I hate my mother always saying, Mei Mei, you are my sister. You should know how to let go of your sister and don't fight with her. Mei Mei, why did you make your sister cry again? It's worrying that you can't even coax a child. Mei Mei, at your age, what snacks do you eat? Your sister is still young, you should give it to her, you know?

At that time, I deeply regretted the idea of having a sister, and I began to hate my sister. At that time, I thought I could get all the maternal love without my sister. Yes, I was angry.

Time is a filter, and I gradually accepted all the unfair treatment at that time. I believe my mother loves me. Even though she doesn't care about me as much as her sister does, she hasn't treated me badly in life these years, and she hasn't left me without food, clothing, housing and transportation.
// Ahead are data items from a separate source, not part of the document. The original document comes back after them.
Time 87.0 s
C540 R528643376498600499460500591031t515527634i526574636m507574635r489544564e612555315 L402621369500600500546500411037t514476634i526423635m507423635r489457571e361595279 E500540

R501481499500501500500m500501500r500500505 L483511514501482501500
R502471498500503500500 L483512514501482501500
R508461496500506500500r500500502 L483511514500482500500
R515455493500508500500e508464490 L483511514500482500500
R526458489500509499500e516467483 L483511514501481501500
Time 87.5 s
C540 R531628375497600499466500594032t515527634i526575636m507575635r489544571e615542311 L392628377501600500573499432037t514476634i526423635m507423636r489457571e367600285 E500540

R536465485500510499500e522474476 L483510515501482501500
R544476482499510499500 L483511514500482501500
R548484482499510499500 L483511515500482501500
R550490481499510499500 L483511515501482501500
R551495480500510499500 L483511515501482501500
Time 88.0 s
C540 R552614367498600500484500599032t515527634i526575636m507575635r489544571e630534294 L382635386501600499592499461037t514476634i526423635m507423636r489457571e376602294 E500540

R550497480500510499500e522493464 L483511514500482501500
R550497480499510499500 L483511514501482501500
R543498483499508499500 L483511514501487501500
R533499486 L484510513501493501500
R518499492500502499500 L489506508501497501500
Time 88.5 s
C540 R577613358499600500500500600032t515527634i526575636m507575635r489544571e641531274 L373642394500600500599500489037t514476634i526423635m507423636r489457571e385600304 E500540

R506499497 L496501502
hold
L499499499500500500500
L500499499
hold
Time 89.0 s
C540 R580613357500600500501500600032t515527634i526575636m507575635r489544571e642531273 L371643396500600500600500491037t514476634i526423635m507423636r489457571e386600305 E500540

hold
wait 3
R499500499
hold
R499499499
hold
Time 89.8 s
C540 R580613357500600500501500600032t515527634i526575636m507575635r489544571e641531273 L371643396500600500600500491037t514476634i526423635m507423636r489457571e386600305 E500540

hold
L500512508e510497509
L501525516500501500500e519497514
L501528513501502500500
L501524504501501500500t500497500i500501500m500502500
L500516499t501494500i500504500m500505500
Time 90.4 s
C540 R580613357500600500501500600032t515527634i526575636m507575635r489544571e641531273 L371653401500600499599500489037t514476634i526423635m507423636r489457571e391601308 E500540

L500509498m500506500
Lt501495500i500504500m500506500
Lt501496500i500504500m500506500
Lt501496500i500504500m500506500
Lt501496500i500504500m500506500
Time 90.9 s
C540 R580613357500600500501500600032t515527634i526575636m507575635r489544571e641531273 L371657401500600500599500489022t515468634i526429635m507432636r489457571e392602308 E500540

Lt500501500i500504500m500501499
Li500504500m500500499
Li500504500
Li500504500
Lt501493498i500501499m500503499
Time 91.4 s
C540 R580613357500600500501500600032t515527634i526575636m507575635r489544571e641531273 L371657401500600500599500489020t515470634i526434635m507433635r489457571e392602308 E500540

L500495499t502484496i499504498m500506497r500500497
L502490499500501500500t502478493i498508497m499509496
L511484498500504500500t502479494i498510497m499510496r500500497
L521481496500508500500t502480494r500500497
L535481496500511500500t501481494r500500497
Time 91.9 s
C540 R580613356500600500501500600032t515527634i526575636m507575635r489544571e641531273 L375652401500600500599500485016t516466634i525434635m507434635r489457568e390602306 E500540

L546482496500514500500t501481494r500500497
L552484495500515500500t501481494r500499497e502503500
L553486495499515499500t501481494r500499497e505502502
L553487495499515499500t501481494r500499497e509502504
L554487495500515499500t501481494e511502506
She didn't care about me when she was sick, and abuse never happened.

At home these days, I watched my mother carefully dress my sister, put on her schoolbag, patiently clean up her messy "kennel", watch some cooking at noon, or knit sweaters or hook shoes in the afternoon to wait for her to cook. Watching my sister wave to her mother in the morning: "Mom, I'm leaving, goodbye." When she came home from school and threw herself into her arms, her mother couldn't help laughing.

The aunt next door knew I was back and brought me jiaozi with her own bag. I heard my mother complaining that my sister was fidgeting upstairs, cleaning and washing clothes every day. My mother said that she envied her aunt and was free and clean at home, but she kept smiling. I know this is actually a show off and a pleasure.

Thinking of what my aunt said next door, I suddenly felt that it was good to have a sister so much younger than me. Parents are getting old, they need company, they need someone to listen to their nagging, and my sister is the one who can accompany them when they are lonely. Sister's trifles will share their energy. They don't have to worry about me all the time. They will be happier and more satisfied when they are busy. Companionship is the longest confession, and my sister and I will spend most of our lives to complete this confession.

I am really glad that I have a sister who is twelve years younger than me, and I am grateful that my mother brought me a sister.